Li told Kissinger some people in the US had failed to “meet China halfway” and “destroyed” the possibility for friendly communication. Kissinger said “neither the US or China can afford to treat one another as an enemy,” according to a Chinese government statement.
Sun Yun, a senior fellow and director of the China Program at the Washington-based Stimson Center, said the meeting was striking given China’s refusal to meet Secretary of Defense Lloyd Austin at a security forum in Singapore earlier this year.
“It symbolizes that the US government position is the cause of the lack of military to military communication,” she added, “as Beijing is willing to let Li have a meeting with Kissinger, who is seen as friendly and reasonable.”
US National Security Council spokesperson John Kirby said the White House was looking “forward to hearing from Dr. Kissinger when he returns,” adding that the US side had known of the trip in advance. “It’s unfortunate that a private citizen can meet with the defense minister and have a communication and the United States can’t,” Kirby added. “That is something that we want to solve.”

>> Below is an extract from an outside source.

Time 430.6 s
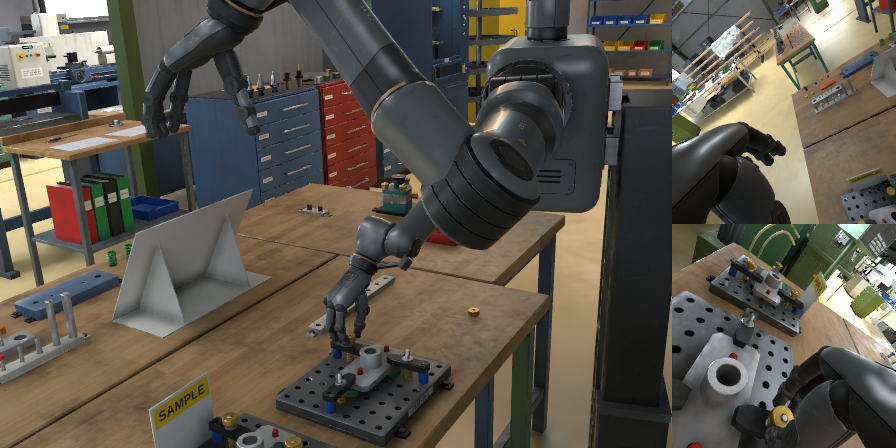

Kissinger also discussed the volatile topic of Taiwan with China’s top diplomat, Wang Yi, who said the US should publicly denounce what he termed Taiwanese “separatist forces.” Washington needs “Kissinger-style diplomatic wisdom” in its China policies, Wang said.
Neither Treasury Secretary Janet Yellen nor US climate envoy John Kerry, whose four-day visit briefly overlapped with Kissinger’s, met Xi during their visits to China. Blinken’s meeting where Xi sat head of the table flanked by US and Chinese representatives contrasted sharply with Xi’s side-by-side meeting just days before with Gates, who arrived in the capital on the eve of Xi’s 70th birthday.

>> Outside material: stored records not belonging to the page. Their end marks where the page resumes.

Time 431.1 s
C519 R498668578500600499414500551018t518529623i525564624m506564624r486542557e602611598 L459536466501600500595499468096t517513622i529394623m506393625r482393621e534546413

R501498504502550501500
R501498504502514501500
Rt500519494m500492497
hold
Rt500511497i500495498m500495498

Weeks before, executives from American corporations including JPMorgan Chase & Co. and Tesla Inc. came to China and met with top leaders. Business delegations from Japan and France have also visited recently, as have the chief executive officers of Intel Corp. and Mastercard Inc.
‘Old Friends’
Still, it’s unclear how effective China’s old friends strategy will be. While Gates has been an influential political figure on US climate and Covid policies, it’s not apparent he’d enter other areas of the US-China relationship.
Kissinger, who published his history On China in 2011, acknowledged in an interview last year he hadn’t heard from Biden since he’d taken office, even though he’d been invited to meet every president at the White House since Richard Nixon.
Zhou Zhixing, a Chinese political commentator, wrote on social media that Xi’s embrace of “old friends” only exposed Beijing had failed to connect with a new generation of China experts in the US.
George Magnus, a research associate at Oxford University’s China Centre, said Kissinger’s role as an emissary likely wouldn’t lead to anything of “substance.”
“The strong message this friendship sends out is China would like nothing better than to be able to engage with a new 21st century Kissinger on whom Beijing could depend,” he said.
–With assistance from Jenny Leonard.